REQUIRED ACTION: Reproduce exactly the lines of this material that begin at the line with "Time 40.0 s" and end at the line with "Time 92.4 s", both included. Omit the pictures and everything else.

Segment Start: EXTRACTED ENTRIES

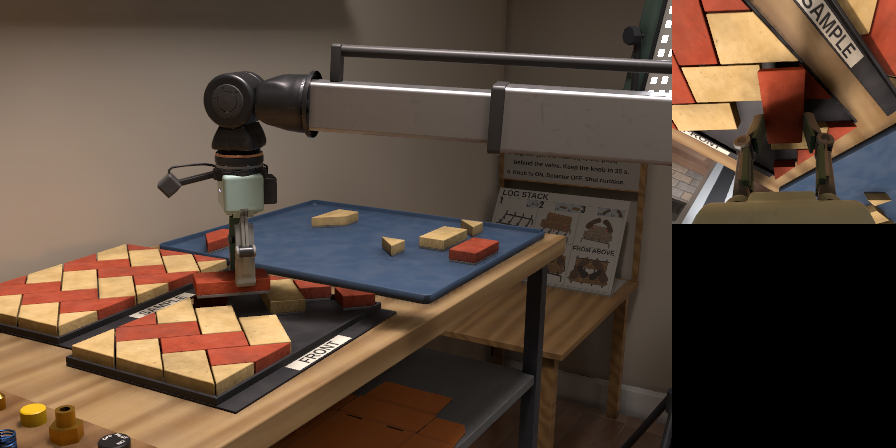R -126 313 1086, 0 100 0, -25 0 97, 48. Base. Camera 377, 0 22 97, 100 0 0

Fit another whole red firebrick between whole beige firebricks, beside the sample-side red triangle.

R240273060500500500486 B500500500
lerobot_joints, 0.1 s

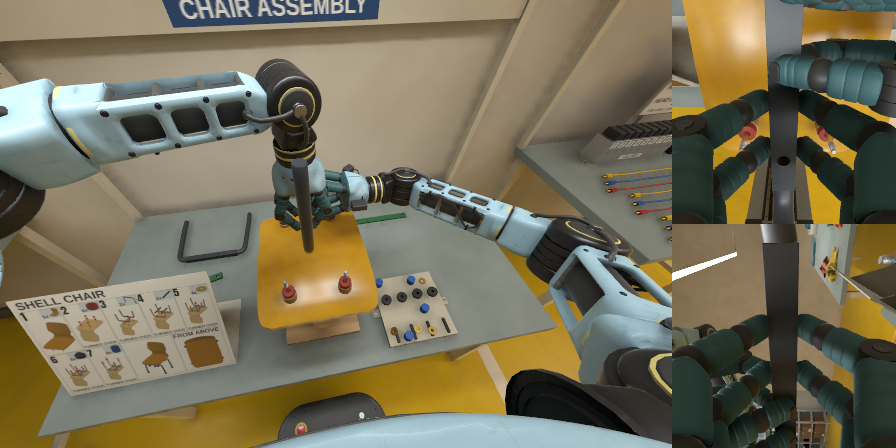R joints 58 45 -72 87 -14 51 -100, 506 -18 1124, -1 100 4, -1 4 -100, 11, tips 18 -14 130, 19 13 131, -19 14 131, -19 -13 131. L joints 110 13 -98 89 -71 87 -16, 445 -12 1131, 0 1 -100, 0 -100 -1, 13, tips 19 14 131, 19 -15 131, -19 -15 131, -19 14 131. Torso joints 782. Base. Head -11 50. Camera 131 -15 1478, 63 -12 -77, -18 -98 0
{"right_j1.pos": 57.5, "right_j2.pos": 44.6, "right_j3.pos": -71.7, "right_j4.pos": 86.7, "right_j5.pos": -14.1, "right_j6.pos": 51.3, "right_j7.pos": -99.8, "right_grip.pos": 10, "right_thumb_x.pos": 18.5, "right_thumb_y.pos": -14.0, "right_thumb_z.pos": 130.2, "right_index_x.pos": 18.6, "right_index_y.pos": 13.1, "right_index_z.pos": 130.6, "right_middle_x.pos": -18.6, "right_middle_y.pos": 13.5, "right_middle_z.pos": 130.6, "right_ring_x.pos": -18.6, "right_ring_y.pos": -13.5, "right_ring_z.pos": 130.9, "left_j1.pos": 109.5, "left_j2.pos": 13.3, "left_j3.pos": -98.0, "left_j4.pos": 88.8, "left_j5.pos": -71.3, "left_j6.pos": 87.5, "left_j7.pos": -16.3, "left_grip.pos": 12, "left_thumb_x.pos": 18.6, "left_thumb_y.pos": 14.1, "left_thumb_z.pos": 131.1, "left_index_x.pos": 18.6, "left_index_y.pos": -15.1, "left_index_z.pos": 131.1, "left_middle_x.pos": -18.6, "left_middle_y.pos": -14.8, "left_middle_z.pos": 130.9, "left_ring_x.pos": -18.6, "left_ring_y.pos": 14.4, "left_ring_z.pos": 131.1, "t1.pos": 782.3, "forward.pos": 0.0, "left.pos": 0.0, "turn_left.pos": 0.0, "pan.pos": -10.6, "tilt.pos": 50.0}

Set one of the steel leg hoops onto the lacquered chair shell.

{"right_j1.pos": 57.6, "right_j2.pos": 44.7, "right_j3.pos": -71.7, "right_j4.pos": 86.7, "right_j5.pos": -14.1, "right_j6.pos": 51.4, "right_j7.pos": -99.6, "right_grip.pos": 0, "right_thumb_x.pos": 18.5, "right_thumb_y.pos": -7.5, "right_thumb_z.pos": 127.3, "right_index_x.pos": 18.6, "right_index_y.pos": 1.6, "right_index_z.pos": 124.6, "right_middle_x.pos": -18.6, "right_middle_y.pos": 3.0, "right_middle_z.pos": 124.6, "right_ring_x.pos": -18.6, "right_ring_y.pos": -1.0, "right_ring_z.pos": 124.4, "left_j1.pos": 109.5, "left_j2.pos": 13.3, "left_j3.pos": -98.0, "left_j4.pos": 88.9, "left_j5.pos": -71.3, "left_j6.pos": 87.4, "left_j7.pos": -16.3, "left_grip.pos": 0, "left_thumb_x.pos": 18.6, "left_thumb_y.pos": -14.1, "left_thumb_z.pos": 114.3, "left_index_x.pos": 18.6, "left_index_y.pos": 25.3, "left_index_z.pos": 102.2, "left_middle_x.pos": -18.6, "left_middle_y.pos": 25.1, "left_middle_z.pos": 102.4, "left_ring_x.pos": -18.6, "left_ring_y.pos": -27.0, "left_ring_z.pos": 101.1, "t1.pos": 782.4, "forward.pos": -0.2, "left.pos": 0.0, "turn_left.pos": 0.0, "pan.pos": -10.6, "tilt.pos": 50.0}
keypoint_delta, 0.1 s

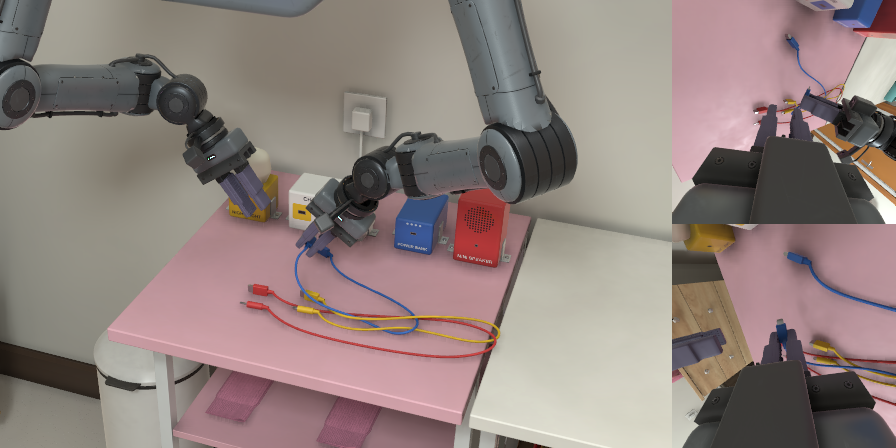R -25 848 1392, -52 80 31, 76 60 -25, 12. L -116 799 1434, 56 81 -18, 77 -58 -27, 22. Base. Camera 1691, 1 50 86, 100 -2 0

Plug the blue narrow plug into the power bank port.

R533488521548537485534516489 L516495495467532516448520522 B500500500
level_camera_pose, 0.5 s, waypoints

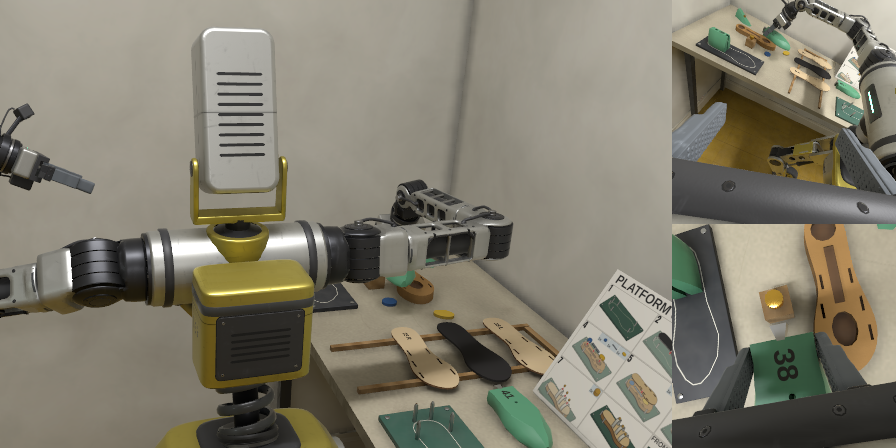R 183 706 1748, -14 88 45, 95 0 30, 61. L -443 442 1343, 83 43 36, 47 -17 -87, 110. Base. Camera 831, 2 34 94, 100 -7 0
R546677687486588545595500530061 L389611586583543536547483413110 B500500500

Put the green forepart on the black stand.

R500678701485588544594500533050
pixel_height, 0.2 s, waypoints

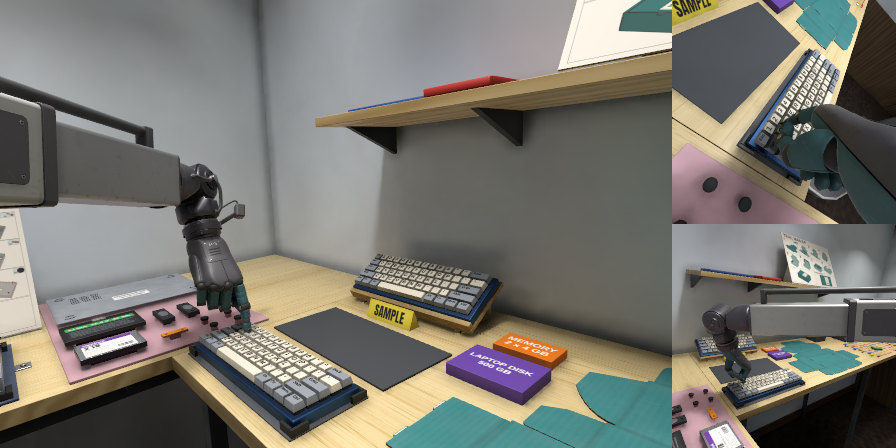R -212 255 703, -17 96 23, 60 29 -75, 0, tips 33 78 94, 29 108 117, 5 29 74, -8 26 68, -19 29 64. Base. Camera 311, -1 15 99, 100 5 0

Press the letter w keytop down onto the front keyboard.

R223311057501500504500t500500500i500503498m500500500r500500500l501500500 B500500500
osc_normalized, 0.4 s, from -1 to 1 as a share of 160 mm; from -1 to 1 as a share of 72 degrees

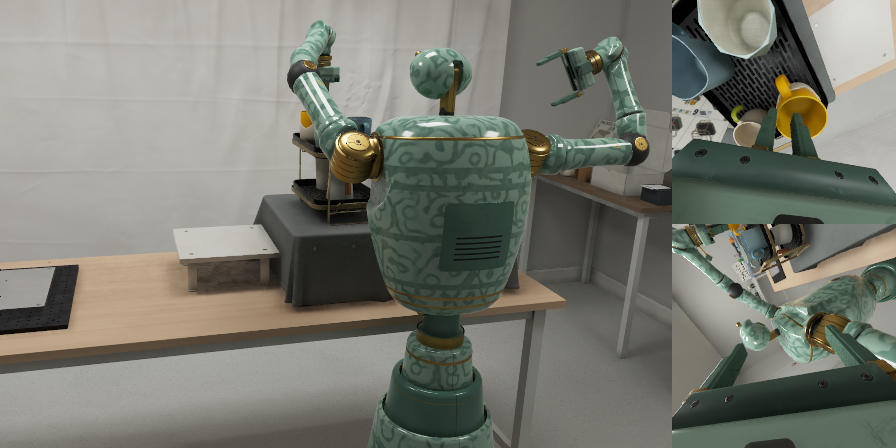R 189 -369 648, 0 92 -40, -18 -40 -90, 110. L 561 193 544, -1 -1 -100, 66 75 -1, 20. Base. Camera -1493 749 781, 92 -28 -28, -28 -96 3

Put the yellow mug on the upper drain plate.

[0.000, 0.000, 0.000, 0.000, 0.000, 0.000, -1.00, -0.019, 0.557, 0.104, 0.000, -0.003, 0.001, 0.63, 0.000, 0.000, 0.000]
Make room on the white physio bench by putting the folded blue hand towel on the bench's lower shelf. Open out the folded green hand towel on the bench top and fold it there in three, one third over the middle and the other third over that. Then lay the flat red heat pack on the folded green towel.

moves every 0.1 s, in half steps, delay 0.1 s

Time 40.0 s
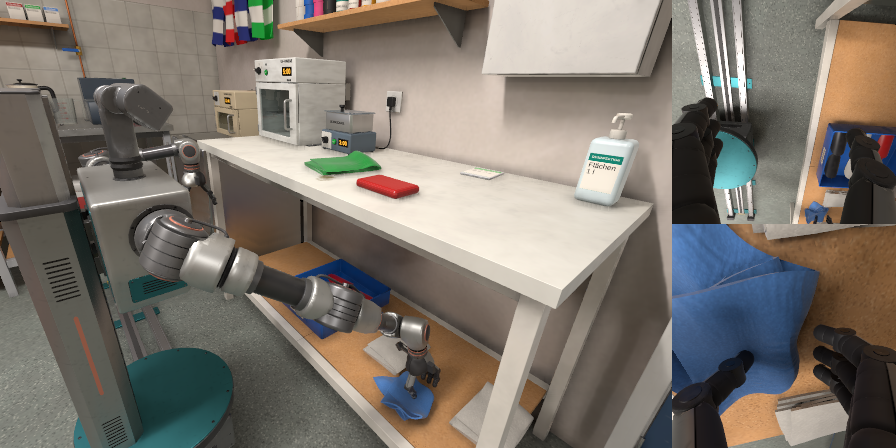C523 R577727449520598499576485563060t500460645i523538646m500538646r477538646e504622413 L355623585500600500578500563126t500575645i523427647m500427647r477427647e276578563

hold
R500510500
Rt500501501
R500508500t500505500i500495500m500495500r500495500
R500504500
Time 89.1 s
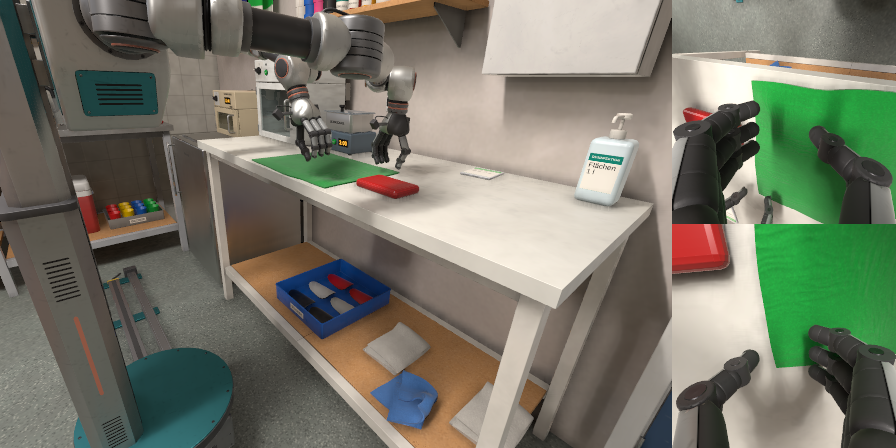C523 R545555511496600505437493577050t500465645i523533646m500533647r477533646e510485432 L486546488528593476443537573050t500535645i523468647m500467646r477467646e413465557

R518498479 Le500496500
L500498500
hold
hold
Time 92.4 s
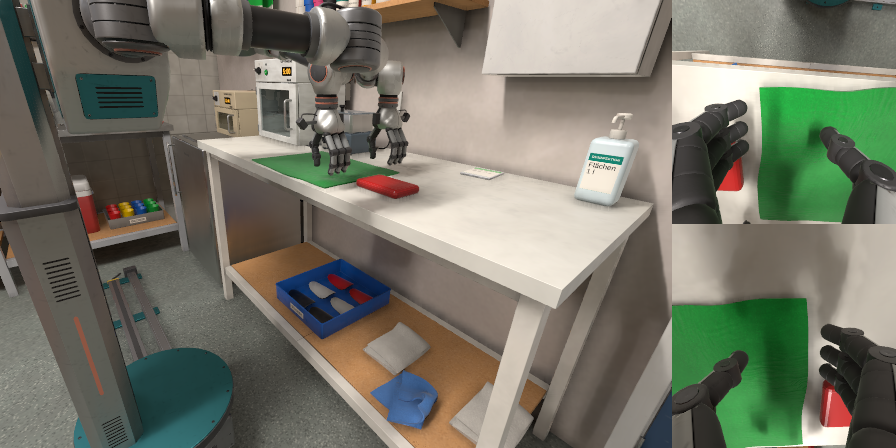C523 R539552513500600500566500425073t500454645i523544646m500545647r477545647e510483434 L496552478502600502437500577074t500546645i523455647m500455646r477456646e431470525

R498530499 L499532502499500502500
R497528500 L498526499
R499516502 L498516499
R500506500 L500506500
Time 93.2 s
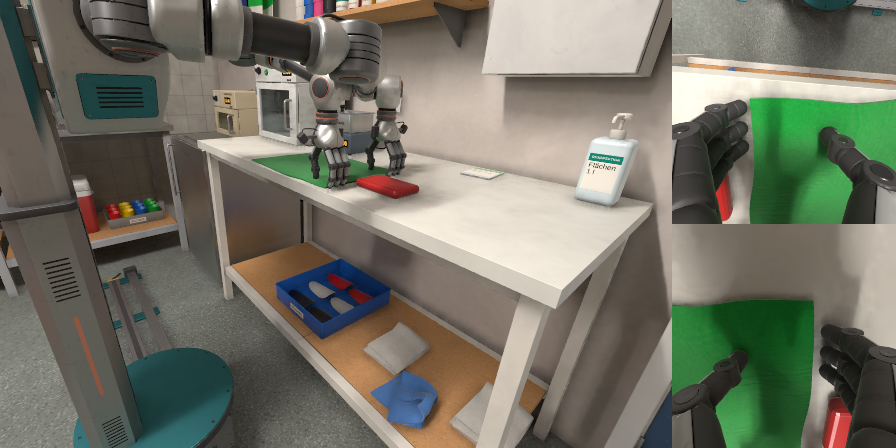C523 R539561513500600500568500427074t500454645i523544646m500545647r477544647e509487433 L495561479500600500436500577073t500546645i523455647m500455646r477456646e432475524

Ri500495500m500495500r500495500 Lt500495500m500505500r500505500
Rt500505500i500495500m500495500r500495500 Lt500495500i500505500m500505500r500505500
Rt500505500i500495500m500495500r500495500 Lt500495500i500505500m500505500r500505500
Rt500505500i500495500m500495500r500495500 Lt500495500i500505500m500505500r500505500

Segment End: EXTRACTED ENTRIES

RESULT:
Time 40.0 s
C523 R577727449520598499576485563060t500460645i523538646m500538646r477538646e504622413 L355623585500600500578500563126t500575645i523427647m500427647r477427647e276578563

hold
R500510500
Rt500501501
R500508500t500505500i500495500m500495500r500495500
R500504500
Time 89.1 s
C523 R545555511496600505437493577050t500465645i523533646m500533647r477533646e510485432 L486546488528593476443537573050t500535645i523468647m500467646r477467646e413465557

R518498479 Le500496500
L500498500
hold
hold
Time 92.4 s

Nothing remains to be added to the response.